Last year I've seen project that used two RPis for somewhat simple industrial automation task. After I pointed out that the whole thing is huge overkill the original author did some optimalizations and redesign which resulted in design that still had two RPis, with one of them being used as one bit 3.3V logic invertor and nothing else.

Needless to say the whole thing was replaced by single ~$20 chinese FX1N clone (which also neatly solved how to drive 24V industrial loads from RPi/Arduino/ESP...).


Could've been probably solved with ATTiny and a breadboard. Even cheaper and even more lo-tech.


For this kind of problem you don't want breadboard. But on the other hand board with ATtiny, 12bit PIC or smallest MSP430 and few relays and optocouplers would solve the problem. And on the griping hand random chinese PLC exists and does not involve few man-days of NRE involved in designing such a thing.


"My problem with using things like the RPi for such simple LED blinking projects is that it contributes to the cult of overengineering that plagues the industry."
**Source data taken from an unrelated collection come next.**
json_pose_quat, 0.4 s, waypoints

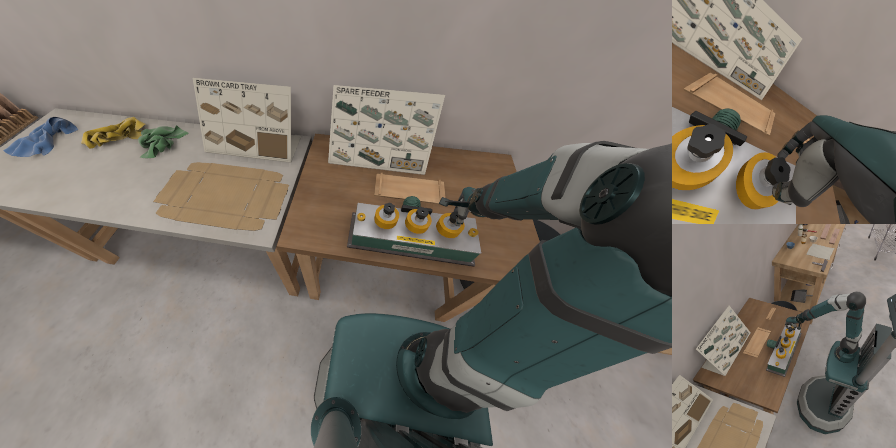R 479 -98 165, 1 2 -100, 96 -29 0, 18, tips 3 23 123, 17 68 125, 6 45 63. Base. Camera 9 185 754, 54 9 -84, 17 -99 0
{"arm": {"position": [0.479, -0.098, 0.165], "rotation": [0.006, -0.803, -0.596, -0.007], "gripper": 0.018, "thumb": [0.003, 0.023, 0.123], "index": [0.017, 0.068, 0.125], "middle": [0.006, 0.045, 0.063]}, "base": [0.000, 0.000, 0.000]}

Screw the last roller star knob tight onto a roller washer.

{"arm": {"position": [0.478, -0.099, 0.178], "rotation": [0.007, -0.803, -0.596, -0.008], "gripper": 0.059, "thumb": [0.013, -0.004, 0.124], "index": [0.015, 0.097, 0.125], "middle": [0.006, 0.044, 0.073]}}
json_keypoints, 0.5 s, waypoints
I disagree a bit with you (I do agree that if all the RPi ends up doing is flashing a LED, then that is a waste) You have to start somewhere and if it is flashing a LED with a Pi then cool. The path to ESP32 or ESP8266 is not far away and there is a lot, lot more to discover and play with and learn and frankly have fun with and maybe do something useful or change the world (or a tiny bit of it) with.

I had some of the best opportunities available to me in IT and electronics and electrics, schools, teachers etc etc etc. but I didn't have today's opportunities. If I was growing up today I think I would probably have started with a Pi and blinked some LEDs.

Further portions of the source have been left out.